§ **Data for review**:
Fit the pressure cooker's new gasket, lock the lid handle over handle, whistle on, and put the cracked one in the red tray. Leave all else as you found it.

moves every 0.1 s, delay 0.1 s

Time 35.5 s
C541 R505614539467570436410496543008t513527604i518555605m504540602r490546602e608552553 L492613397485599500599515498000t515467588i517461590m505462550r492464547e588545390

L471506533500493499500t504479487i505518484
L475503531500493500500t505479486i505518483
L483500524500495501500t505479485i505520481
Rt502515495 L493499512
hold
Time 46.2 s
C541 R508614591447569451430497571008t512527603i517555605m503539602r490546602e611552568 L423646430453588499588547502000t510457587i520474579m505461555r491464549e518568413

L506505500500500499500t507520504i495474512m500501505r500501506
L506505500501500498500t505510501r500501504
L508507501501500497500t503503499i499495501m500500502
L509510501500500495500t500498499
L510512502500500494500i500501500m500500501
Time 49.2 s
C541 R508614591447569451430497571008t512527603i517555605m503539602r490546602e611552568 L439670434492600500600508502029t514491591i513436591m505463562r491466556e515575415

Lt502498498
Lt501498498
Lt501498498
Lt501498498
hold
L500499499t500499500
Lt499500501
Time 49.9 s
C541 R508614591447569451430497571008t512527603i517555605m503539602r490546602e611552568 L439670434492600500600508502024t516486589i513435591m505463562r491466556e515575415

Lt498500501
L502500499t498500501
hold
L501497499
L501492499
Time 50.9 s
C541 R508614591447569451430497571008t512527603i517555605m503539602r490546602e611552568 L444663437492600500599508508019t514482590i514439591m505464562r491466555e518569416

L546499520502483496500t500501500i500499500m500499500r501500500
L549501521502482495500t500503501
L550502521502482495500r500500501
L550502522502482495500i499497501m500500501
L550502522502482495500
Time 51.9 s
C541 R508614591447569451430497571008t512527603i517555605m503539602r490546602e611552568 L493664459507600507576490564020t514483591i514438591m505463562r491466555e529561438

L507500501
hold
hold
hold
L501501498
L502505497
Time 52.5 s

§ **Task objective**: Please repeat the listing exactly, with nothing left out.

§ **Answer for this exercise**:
Fit the pressure cooker's new gasket, lock the lid handle over handle, whistle on, and put the cracked one in the red tray. Leave all else as you found it.

moves every 0.1 s, delay 0.1 s

Time 35.5 s
C541 R505614539467570436410496543008t513527604i518555605m504540602r490546602e608552553 L492613397485599500599515498000t515467588i517461590m505462550r492464547e588545390

L471506533500493499500t504479487i505518484
L475503531500493500500t505479486i505518483
L483500524500495501500t505479485i505520481
Rt502515495 L493499512
hold
Time 46.2 s
C541 R508614591447569451430497571008t512527603i517555605m503539602r490546602e611552568 L423646430453588499588547502000t510457587i520474579m505461555r491464549e518568413

L506505500500500499500t507520504i495474512m500501505r500501506
L506505500501500498500t505510501r500501504
L508507501501500497500t503503499i499495501m500500502
L509510501500500495500t500498499
L510512502500500494500i500501500m500500501
Time 49.2 s
C541 R508614591447569451430497571008t512527603i517555605m503539602r490546602e611552568 L439670434492600500600508502029t514491591i513436591m505463562r491466556e515575415

Lt502498498
Lt501498498
Lt501498498
Lt501498498
hold
L500499499t500499500
Lt499500501
Time 49.9 s
C541 R508614591447569451430497571008t512527603i517555605m503539602r490546602e611552568 L439670434492600500600508502024t516486589i513435591m505463562r491466556e515575415

Lt498500501
L502500499t498500501
hold
L501497499
L501492499
Time 50.9 s
C541 R508614591447569451430497571008t512527603i517555605m503539602r490546602e611552568 L444663437492600500599508508019t514482590i514439591m505464562r491466555e518569416

L546499520502483496500t500501500i500499500m500499500r501500500
L549501521502482495500t500503501
L550502521502482495500r500500501
L550502522502482495500i499497501m500500501
L550502522502482495500
Time 51.9 s
C541 R508614591447569451430497571008t512527603i517555605m503539602r490546602e611552568 L493664459507600507576490564020t514483591i514438591m505463562r491466555e529561438

L507500501
hold
hold
hold
L501501498
L502505497
Time 52.5 s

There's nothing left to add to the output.